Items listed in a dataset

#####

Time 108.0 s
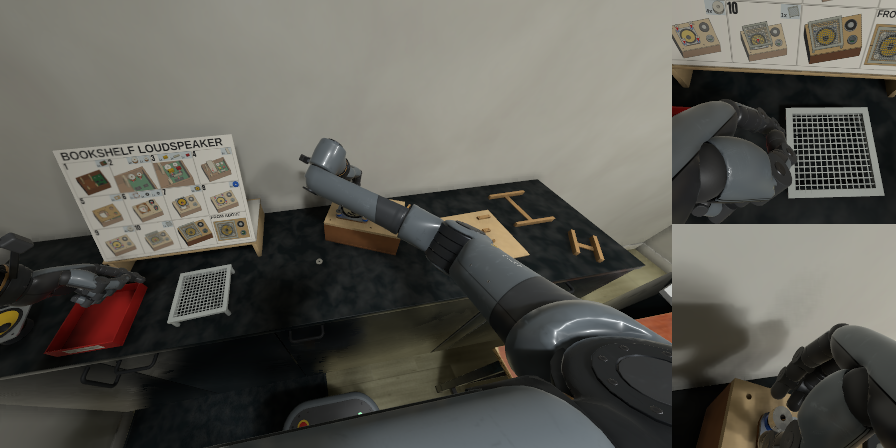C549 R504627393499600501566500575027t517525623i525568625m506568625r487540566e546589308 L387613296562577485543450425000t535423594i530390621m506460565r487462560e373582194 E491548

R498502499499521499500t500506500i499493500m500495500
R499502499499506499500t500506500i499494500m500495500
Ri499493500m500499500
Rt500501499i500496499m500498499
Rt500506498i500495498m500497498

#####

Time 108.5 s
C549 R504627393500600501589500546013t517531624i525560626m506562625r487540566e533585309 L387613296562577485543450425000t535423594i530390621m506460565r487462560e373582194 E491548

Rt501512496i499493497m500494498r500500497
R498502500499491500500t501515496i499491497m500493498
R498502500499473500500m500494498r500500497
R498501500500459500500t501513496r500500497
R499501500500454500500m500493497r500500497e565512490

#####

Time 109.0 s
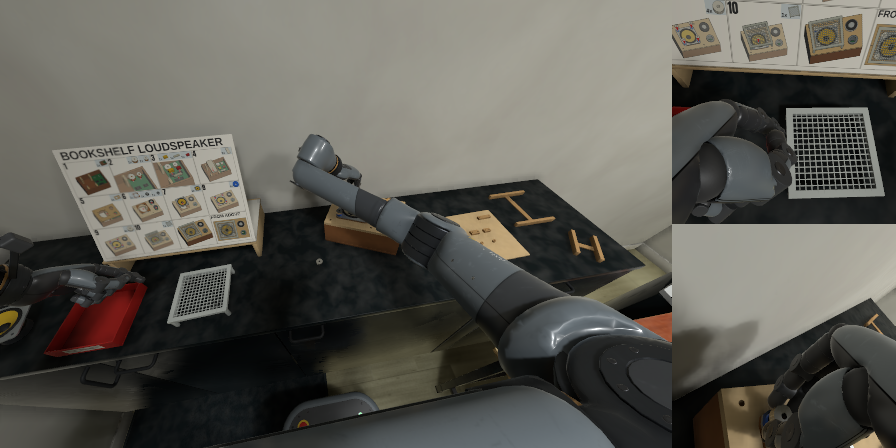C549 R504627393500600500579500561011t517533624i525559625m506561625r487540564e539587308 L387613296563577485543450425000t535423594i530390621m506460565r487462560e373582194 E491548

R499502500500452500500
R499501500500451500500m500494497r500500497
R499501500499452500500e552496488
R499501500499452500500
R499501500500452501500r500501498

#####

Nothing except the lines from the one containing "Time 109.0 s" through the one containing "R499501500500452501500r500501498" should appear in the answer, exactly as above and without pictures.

Time 109.0 s
C549 R504627393500600500579500561011t517533624i525559625m506561625r487540564e539587308 L387613296563577485543450425000t535423594i530390621m506460565r487462560e373582194 E491548

R499502500500452500500
R499501500500451500500m500494497r500500497
R499501500499452500500e552496488
R499501500499452500500
R499501500500452501500r500501498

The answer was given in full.